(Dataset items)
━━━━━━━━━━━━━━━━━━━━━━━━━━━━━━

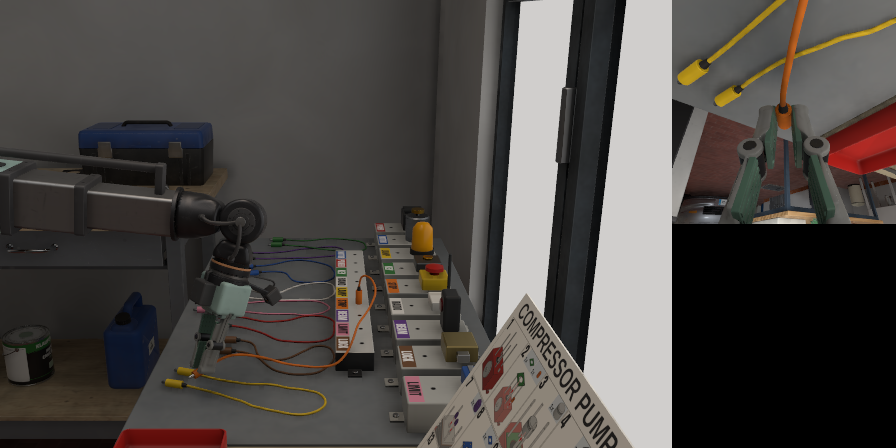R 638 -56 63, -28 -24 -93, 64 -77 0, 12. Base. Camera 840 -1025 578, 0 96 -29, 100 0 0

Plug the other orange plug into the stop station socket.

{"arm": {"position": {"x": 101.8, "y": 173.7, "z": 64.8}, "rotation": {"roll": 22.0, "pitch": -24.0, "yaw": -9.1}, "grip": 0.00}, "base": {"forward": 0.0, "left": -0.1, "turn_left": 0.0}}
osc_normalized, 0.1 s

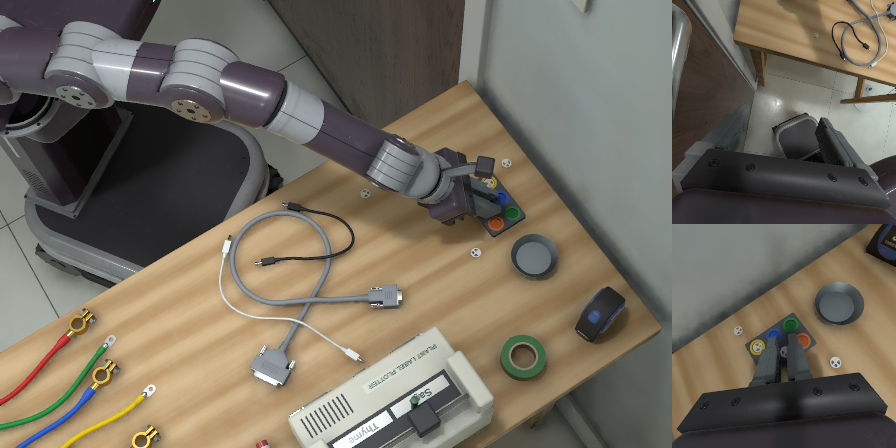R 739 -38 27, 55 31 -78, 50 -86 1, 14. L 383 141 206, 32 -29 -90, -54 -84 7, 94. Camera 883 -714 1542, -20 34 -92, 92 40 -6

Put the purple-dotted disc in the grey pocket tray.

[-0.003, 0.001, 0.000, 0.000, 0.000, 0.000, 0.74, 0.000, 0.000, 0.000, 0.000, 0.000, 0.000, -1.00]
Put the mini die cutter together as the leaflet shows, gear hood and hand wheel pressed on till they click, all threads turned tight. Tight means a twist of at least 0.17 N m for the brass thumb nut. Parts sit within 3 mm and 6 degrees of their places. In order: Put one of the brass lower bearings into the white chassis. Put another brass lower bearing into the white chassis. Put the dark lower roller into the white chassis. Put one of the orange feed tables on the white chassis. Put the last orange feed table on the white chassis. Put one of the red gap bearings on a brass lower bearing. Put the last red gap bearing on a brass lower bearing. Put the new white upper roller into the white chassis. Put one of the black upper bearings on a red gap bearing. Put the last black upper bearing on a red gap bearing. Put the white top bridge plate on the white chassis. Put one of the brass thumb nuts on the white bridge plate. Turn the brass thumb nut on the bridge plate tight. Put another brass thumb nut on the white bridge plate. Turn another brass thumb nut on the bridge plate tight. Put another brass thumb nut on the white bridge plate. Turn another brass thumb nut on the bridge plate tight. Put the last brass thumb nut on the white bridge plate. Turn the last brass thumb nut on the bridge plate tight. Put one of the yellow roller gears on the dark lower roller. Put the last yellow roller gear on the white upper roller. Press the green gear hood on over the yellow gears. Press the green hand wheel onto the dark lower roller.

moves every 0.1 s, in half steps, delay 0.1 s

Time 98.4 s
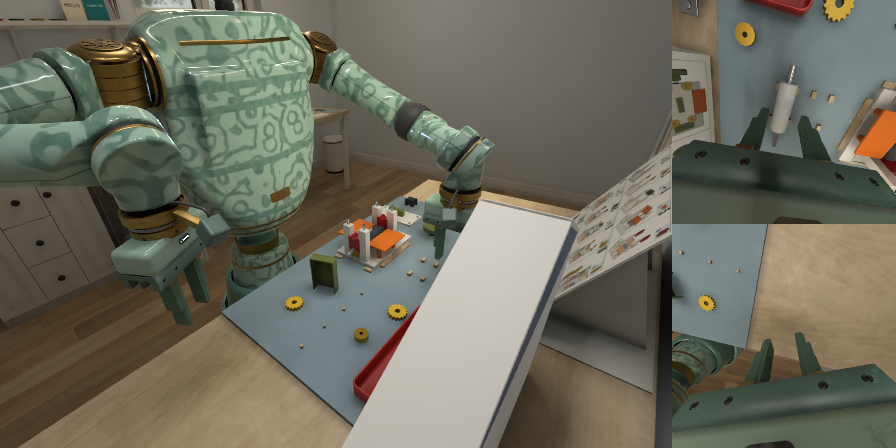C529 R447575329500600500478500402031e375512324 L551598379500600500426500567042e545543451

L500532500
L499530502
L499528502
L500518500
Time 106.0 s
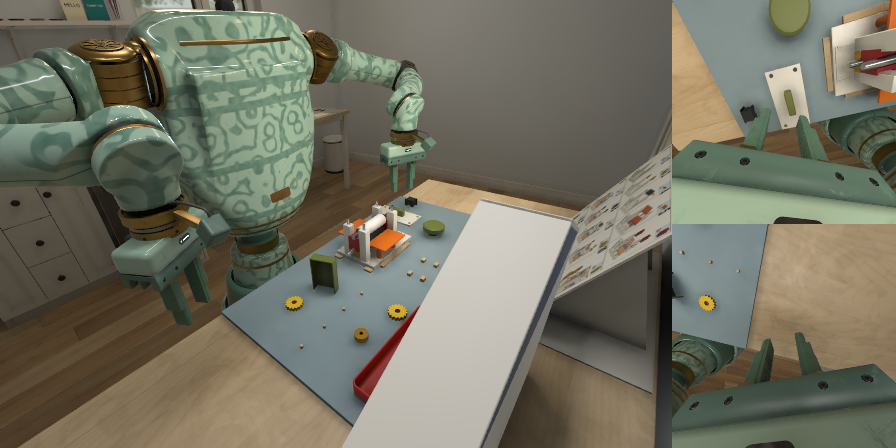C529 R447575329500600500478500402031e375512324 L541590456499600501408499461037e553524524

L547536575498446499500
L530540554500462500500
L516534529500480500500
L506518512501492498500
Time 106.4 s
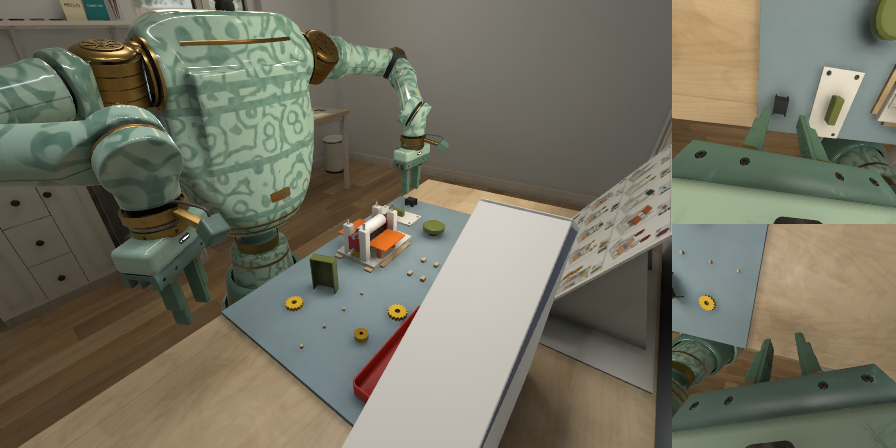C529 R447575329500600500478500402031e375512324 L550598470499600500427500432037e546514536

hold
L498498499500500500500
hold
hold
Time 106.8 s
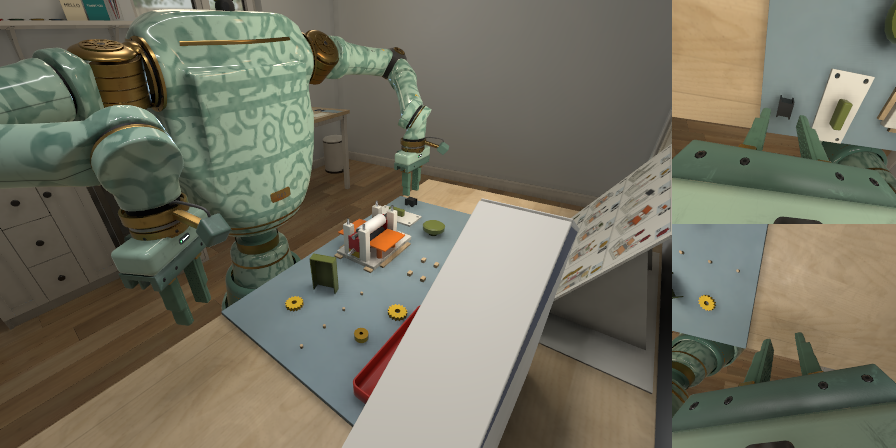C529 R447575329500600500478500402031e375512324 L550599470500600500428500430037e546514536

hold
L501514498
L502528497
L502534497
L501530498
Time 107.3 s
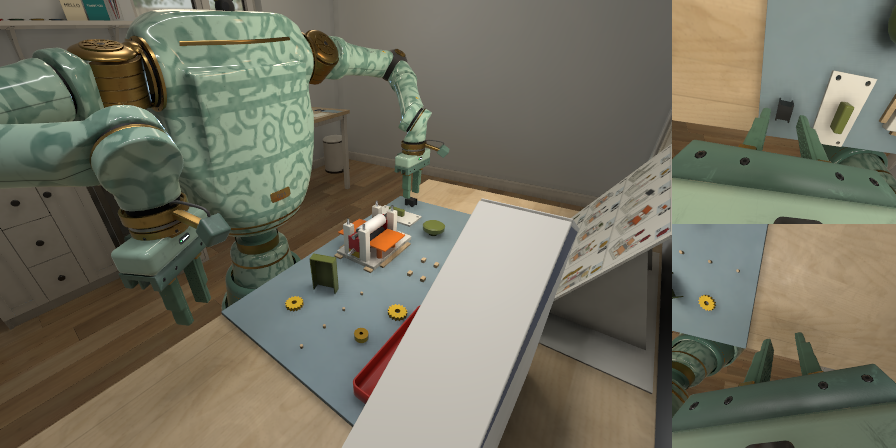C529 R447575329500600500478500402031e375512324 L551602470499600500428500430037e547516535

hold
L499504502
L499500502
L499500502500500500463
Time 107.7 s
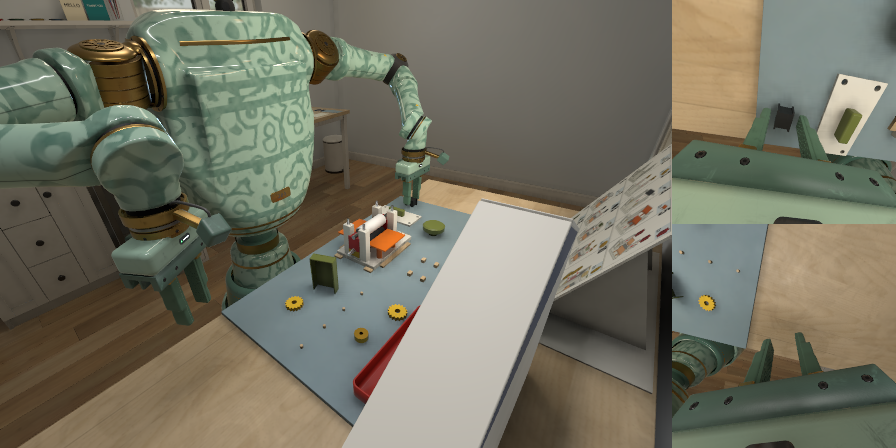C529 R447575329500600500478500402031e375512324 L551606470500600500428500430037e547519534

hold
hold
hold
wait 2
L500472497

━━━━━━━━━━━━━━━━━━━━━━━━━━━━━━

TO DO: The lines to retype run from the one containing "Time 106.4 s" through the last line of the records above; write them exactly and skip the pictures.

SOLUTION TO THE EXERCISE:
Time 106.4 s
C529 R447575329500600500478500402031e375512324 L550598470499600500427500432037e546514536

hold
L498498499500500500500
hold
hold
Time 106.8 s
C529 R447575329500600500478500402031e375512324 L550599470500600500428500430037e546514536

hold
L501514498
L502528497
L502534497
L501530498
Time 107.3 s
C529 R447575329500600500478500402031e375512324 L551602470499600500428500430037e547516535

hold
L499504502
L499500502
L499500502500500500463
Time 107.7 s
C529 R447575329500600500478500402031e375512324 L551606470500600500428500430037e547519534

hold
hold
hold
wait 2
L500472497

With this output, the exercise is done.